Suddenly Lin shot up, chair almost falling from the explosive movement. “Fine,” she spat down at her. “Have it your way.”

While Lin stomped towards the door, Kya was still wrestling with herself, making herself stay quiet. It felt like all her resolve was going to burst into nothingness, but she told herself only to wait for a few more moments until Lin was gone. Only a few more final seconds of heartache. As though she would prove something to herself by letting Lin do the leaving for once.

And she did. Lin opened the door, took another step, but she halted mid-step.

Kya’s heart jumped, because: she halted !

“You know,” Lin said, voice as hard as it had never been with her.

Kya wanted to scream, because spirits, since when did Lin Beifong talk this much? She kept her eyes trained on the tea. She couldn’t look at her, because it would make her cave, make her confess.

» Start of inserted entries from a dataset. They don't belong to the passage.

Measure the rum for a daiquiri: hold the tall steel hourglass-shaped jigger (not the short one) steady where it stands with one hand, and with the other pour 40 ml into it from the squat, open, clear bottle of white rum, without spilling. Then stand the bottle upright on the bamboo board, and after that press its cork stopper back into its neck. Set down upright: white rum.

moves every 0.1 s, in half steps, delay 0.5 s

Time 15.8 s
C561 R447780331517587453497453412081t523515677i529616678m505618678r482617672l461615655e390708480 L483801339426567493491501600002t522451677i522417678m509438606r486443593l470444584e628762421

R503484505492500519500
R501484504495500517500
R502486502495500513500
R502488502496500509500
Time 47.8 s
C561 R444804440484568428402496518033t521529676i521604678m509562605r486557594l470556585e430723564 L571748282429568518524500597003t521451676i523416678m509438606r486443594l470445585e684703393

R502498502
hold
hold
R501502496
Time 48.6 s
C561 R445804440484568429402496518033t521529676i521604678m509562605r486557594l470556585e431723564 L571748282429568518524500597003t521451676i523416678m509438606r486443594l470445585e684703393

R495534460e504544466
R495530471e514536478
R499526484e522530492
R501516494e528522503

‘You know,’ it echoed in Kya’s head. Would Lin finish that sentence if Kya told her she loved her so much that she wouldn’t mind if Lin spent the rest of her life being angry with Kya if only, she spent it with her? If she turned to look at her now, Kya feared she might get up and fall to her knees, begging Lin to stay, promising not to leave ever again, however hard it would be for Korra.

She couldn’t do it, couldn’t embarrass herself like that. So Kya waited for Lin to finish, braced herself.

Lin continued, “I really thought you cared.”

And the door slammed shut.

The room shook under Lin’s fury, sending ripples through forgotten tea.

Kya huffed a bitter laugh. How foolish Lin Beifong would feel if she knew, just how much Kya cared.